Core Insights - Immix Biopharma, Inc. focuses on NK cell-based immunotherapy, aiming to innovate within the biotech sector [1] Company Overview - The company has been under analysis for nearly two years, with a specific emphasis on its immunotherapy approach [1] - The analyst has a PhD in biochemistry and extensive experience in evaluating clinical trials and biotech firms, indicating a strong foundation for assessing the company's potential [1] Industry Context - The article highlights the importance of understanding the science behind biotech investments, suggesting that due diligence is crucial for investors in this sector [1]

Core Insights - Immix Biopharma, Inc. announced that interim results from its Phase 1/2 NXC-201 NEXICART-2 trial in relapsed/refractory AL Amyloidosis will be presented at ASH 2025 [1][2] Industry Overview - AL Amyloidosis is a severe disease characterized by the immune system producing toxic light chains, leading to organ failure and death [3][7] - The U.S. patient population with relapsed/refractory AL Amyloidosis is projected to grow at a rate of 12% annually, reaching approximately 37,270 patients by 2025 [3] - The amyloidosis market was valued at $3.6 billion in 2017 and is expected to grow to $6 billion by 2025 [4] Company Overview - Immix Biopharma is recognized as the global leader in relapsed/refractory AL Amyloidosis, focusing on the development of NXC-201, a CAR-T cell therapy designed to target and eliminate toxic light chains [5][7] - NXC-201 has received Regenerative Medicine Advanced Therapy (RMAT) designation from the FDA and Orphan Drug Designation (ODD) from both the FDA and EMA [5][7] - The NEXICART-2 trial is a multi-site Phase 1/2 clinical study aimed at evaluating NXC-201, with an expected enrollment of 40 patients [6][7]

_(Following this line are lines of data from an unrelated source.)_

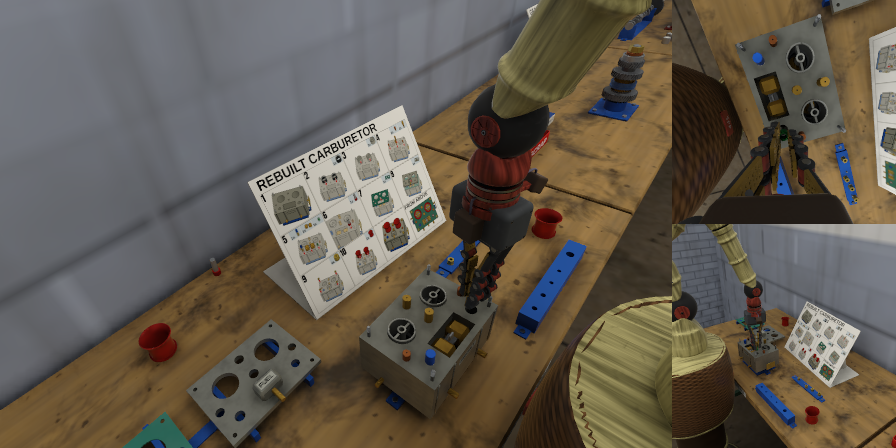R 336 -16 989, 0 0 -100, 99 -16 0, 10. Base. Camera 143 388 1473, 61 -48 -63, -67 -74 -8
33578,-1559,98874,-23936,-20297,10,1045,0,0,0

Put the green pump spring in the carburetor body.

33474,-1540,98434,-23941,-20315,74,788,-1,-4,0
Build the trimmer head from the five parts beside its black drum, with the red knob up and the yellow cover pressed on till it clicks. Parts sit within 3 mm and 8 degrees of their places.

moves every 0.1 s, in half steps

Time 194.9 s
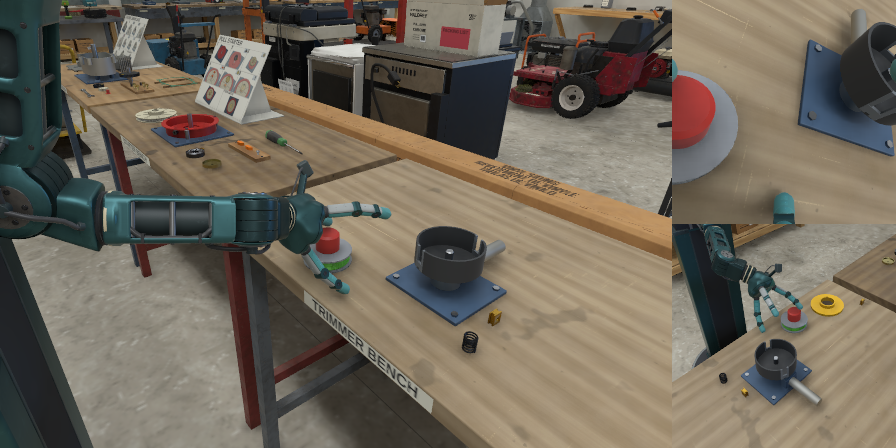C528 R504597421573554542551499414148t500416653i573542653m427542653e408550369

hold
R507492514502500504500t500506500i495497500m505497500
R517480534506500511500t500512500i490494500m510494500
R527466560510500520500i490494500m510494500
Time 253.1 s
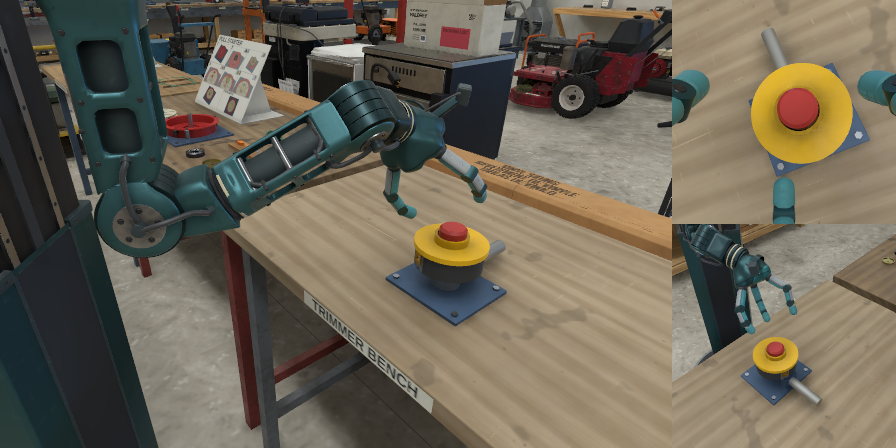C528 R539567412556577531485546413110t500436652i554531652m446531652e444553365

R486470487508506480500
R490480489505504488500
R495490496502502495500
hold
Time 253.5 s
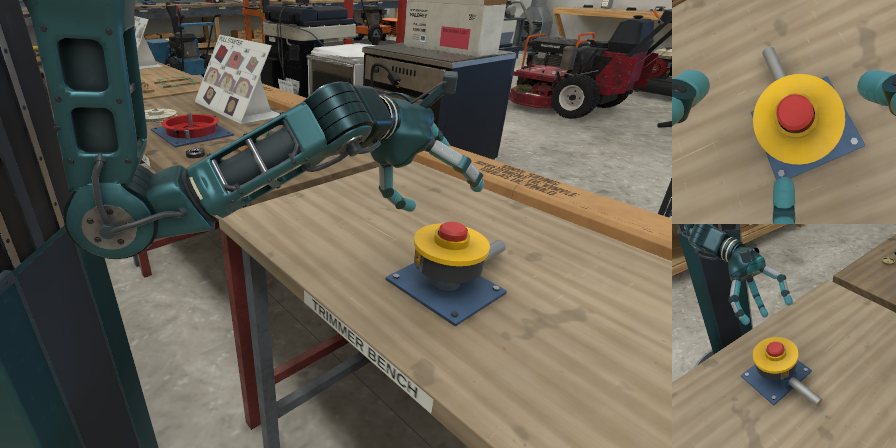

Core Insights - Immix Biopharma, Inc. announced that interim results from its Phase 1/2 NXC-201 NEXICART-2 trial in relapsed/refractory AL Amyloidosis will be presented at ASH 2025 [2][3] Company Overview - Immix Biopharma is recognized as the global leader in relapsed/refractory AL Amyloidosis, a severe disease characterized by the immune system producing toxic light chains that lead to organ failure [4][8] - The company’s lead candidate, NXC-201, is a CAR-T cell therapy designed to target BCMA and has received both Regenerative Medicine Advanced Therapy (RMAT) and Orphan Drug Designation from the FDA [6][8] Clinical Trial Information - The NEXICART-2 trial is an ongoing multi-site Phase 1/2 clinical study of NXC-201, which aims to enroll 40 patients and has a registrational design [7] - Interim results from this trial were previously presented at ASCO 2025, indicating ongoing progress in the clinical evaluation of NXC-201 [7] Market Insights - The number of patients in the U.S. with relapsed/refractory AL Amyloidosis is projected to grow at a rate of 12% annually, reaching approximately 37,270 patients by 2025 [4] - The amyloidosis market was valued at $3.6 billion in 2017 and is expected to grow to $6 billion by 2025, reflecting significant market potential for treatments [5]

Core Insights - Immix Biopharma, Inc. is a leader in relapsed/refractory AL Amyloidosis and will present at the Guggenheim 2nd Annual Healthcare Innovation Conference from November 10-12, 2025 [1] - The company will host one-on-one meetings with institutional investors during the conference [2] - ImmixBio's lead candidate is NXC-201, a CAR-T cell therapy, which has met its primary endpoint in an interim study [3] Company Overview - Immix Biopharma, Inc. (Nasdaq: IMMX) specializes in relapsed/refractory AL Amyloidosis and is developing NXC-201, a BCMA-targeted CAR-T cell therapy [3] - NXC-201 is currently being evaluated in the NEXICART-2 multi-center study in the U.S., with a registrational design [3] - The therapy has received Regenerative Medicine Advanced Therapy (RMAT) designation from the FDA and Orphan Drug Designation (ODD) from both the FDA and EMA [3]

Company Overview - Immix Biopharma, Inc. is a global leader in relapsed/refractory AL Amyloidosis, focusing on innovative therapies [4] - The lead candidate is NXC-201, a BCMA-targeted CAR-T cell therapy, currently evaluated in a multi-center study in the U.S. [4] - NXC-201 has received Regenerative Medicine Advanced Therapy (RMAT) designation and Orphan Drug Designation (ODD) from the FDA and EMA [4] Industry Insights - AL Amyloidosis is caused by abnormal plasma cells producing misfolded amyloid proteins, leading to organ failure and mortality [2] - The U.S. prevalence of relapsed/refractory AL Amyloidosis is estimated to grow at 12% annually, reaching approximately 37,270 patients by 2025 [2] - The Amyloidosis market was valued at $3.6 billion in 2017 and is projected to reach $6 billion by 2025 [3] Clinical Developments - Immix Biopharma will present a NXC-201 abstract at the American Society of Hematology (ASH) 67 Annual Meeting in December 2025 [1] - The primary endpoint of the NEXICART-2 study for NXC-201 was met at interim results presented at ASCO 2025 [4]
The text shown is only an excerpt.